Friday, April 22, 2011

Interview with Self

  For the past few days, you have enjoyed the potential for conducting interviews with certain special characters, creations of writers still living and others long dead before you'd even begun to read.  In thoughts, even hopes that these interviews might turn into one of your next non-fiction projects to be shared equally with a novel, you went so far as to fill many pages of a small Moleskine notebook with names for potential interview subjects before a series of interesting triggers were triggered.

Trigger number one:  the thought to interview yourself, detailing two questions to ask yourself in particular, the first being a major writing-related regret, the second being a writing-related pleasure.  (Applaud the notion of asking yourself questions as a means of starting forth on the day's writing time.)

Trigger number two:  the awareness that you'd not put in much work today, almost as though you were avoiding the work itself until you'd reached a point of calling it off for the day with the assurance that you'd be back on your game tomorrow.

Trigger number three:  reminding yourself that writing is not a game to be off or on, merely a thing to be worked at, thus the decision to spend some time before a blank screen until some writing equivalent of a musician running scales came to you so that at least the day's output would be some form of practice, thus enhancing the muscle memory.

Trigger number four:  the evoked memories of the times you'd sat death watches as you saw a project you had in the works begin to fade from your enthusiasm, retreating for any number of reasons into the shadows of calling it off for a time or for good.

Trigger number five:  recalling one of your major regrets, which was the wane of energy in a project you'd grown quite fond of to the point where you could visualize the ending to a better degree than you'd been able to visualize the ending of a long-form work while it was still in early draft.

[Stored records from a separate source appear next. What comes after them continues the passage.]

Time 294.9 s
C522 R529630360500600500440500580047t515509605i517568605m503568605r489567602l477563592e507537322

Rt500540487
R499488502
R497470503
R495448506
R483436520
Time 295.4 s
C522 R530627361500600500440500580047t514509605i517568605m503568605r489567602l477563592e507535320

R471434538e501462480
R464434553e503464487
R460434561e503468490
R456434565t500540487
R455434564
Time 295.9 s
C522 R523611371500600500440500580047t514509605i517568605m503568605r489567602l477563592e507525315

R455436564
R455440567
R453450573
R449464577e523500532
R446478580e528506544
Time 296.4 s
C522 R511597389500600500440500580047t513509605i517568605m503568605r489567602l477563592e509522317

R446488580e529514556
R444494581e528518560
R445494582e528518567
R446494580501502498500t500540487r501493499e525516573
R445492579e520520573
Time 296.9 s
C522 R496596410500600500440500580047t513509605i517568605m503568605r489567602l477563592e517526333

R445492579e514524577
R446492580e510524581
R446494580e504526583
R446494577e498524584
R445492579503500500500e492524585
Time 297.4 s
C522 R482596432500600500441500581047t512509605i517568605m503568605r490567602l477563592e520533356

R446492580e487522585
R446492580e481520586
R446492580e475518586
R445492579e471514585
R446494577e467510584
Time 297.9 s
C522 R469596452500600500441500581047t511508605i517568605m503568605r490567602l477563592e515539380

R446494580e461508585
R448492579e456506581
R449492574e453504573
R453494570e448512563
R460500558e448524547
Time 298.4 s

Trigger number six:  digging out the major regret and reading the first three chapters.

Enthusiasm for you is a riotous collision of differing events and stimuli, interspersed with conflicting tugs at your attention.  You are not, however much you try to focus on doing so, a one-project-at-a-time person.  This has contributed to a number of times you watched the enthusiasm for what seemed like a promising project decide to cut class metaphorically speaking, and go to the beach.  True enough, you get things to completion when there is a deadline or a tsunami of a vision that will carry you single-mindedly to the close.  Of equal truth, you tend to invent new ideas at critical moments to keep you in that rush of early enthusiasm stage, as though that were enough to see you through to a conclusion.  (It isn't.  It never is.  The real rush, the mature love rush is in the revision, the running on a combination of fear and empty that puff out the sails of a work in progress, propelling it to what it wanted to be before you got to working on it.)

The major regret was not having finished Exit, Pursued by a Bear, the novel you have pulled out this day and begun to look at, all because you could not find your way into this blog entry, the intents of which were to a) get you at work on another book length project, and b) get your awareness of where The Secret of Casa Jocosa goes next.  Each is what could be called a noir thriller, although there is no similarity in theme or overview.  One is motivated by anger and frustration, the other by a curiosity to see how far the pursuit of  simple theme--entitlement--can take you.

Perhaps you'd do well to add trigger number seven, which was an extended walk about the new neighborhood, thoughts pulled in a number of directions by the smells, sights, sounds of this locale you have come to regard with such interest.

1 comment:

Sarah said...

This is why no one can capture, quantify, or replicate, the creative process. It's organic, whimsical, seemingly random, yet with an internal logic all its own.